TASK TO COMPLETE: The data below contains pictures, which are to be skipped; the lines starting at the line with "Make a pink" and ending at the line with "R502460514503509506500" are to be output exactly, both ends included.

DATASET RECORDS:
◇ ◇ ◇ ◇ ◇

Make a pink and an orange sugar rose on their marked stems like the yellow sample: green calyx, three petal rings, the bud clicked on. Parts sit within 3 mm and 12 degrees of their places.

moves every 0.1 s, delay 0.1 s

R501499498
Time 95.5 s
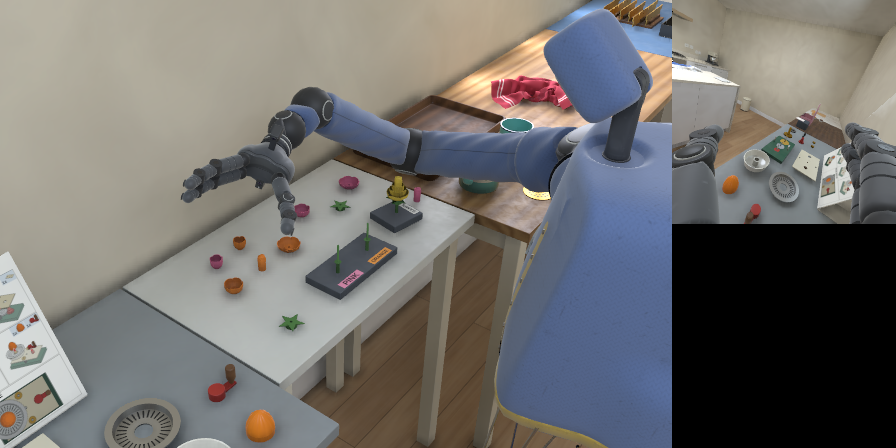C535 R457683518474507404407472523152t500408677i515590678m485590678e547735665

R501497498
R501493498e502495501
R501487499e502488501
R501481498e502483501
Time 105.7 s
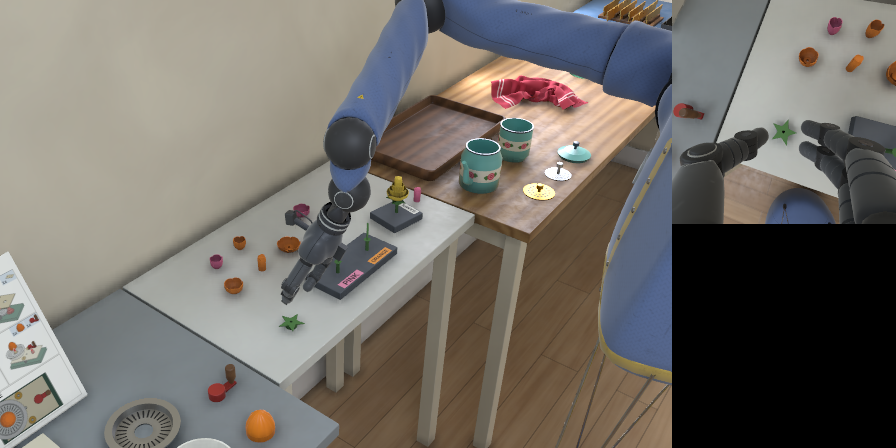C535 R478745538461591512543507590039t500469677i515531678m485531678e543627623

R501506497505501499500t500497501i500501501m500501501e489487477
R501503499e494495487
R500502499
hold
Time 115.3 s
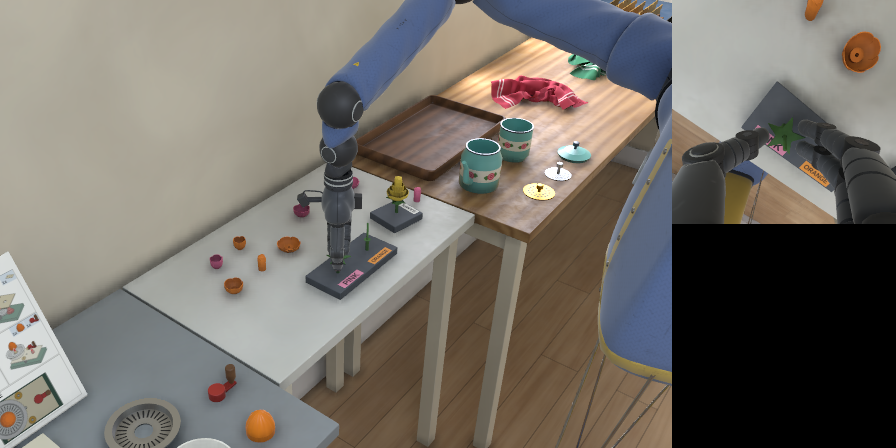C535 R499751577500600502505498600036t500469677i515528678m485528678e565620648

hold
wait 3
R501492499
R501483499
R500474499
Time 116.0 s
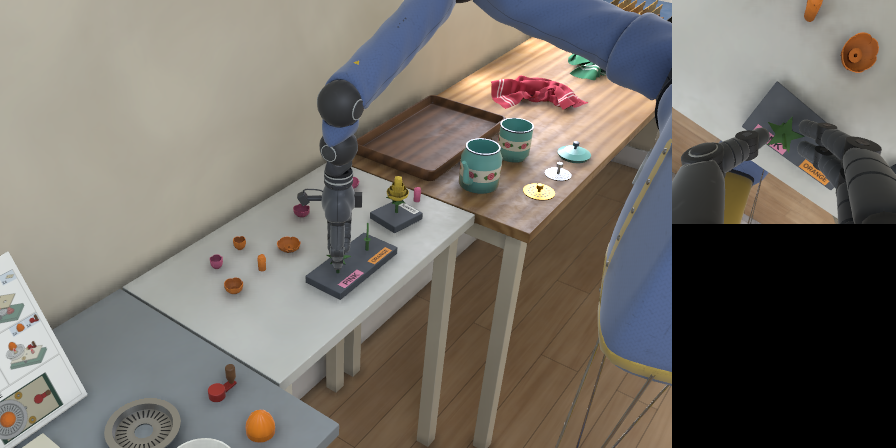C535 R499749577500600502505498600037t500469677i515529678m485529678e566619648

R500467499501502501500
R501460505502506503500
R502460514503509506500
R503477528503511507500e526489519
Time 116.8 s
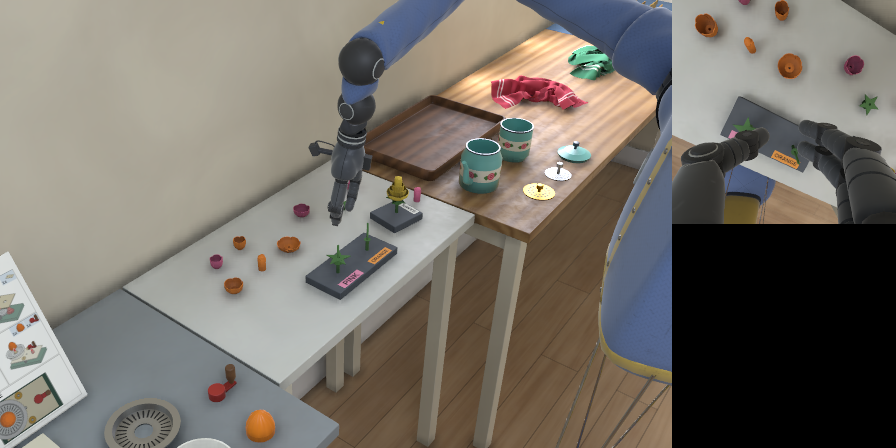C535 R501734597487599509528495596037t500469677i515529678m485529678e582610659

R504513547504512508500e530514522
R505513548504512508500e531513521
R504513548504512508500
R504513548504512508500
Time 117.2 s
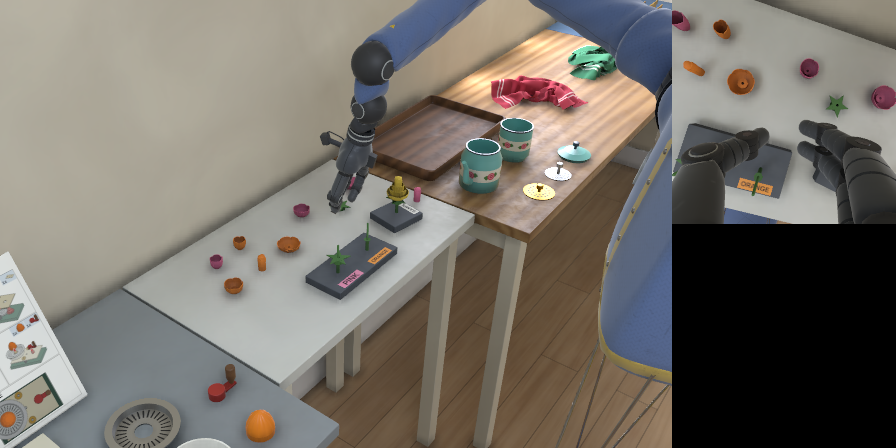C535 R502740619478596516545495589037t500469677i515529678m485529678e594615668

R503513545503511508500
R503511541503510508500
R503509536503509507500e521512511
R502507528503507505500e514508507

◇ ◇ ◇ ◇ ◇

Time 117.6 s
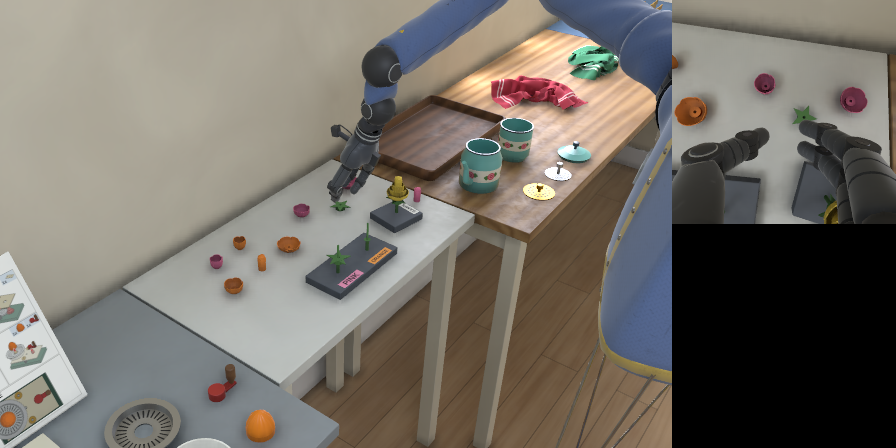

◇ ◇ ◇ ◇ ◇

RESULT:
Make a pink and an orange sugar rose on their marked stems like the yellow sample: green calyx, three petal rings, the bud clicked on. Parts sit within 3 mm and 12 degrees of their places.

moves every 0.1 s, delay 0.1 s

R501499498
Time 95.5 s
C535 R457683518474507404407472523152t500408677i515590678m485590678e547735665

R501497498
R501493498e502495501
R501487499e502488501
R501481498e502483501
Time 105.7 s
C535 R478745538461591512543507590039t500469677i515531678m485531678e543627623

R501506497505501499500t500497501i500501501m500501501e489487477
R501503499e494495487
R500502499
hold
Time 115.3 s
C535 R499751577500600502505498600036t500469677i515528678m485528678e565620648

hold
wait 3
R501492499
R501483499
R500474499
Time 116.0 s
C535 R499749577500600502505498600037t500469677i515529678m485529678e566619648

R500467499501502501500
R501460505502506503500
R502460514503509506500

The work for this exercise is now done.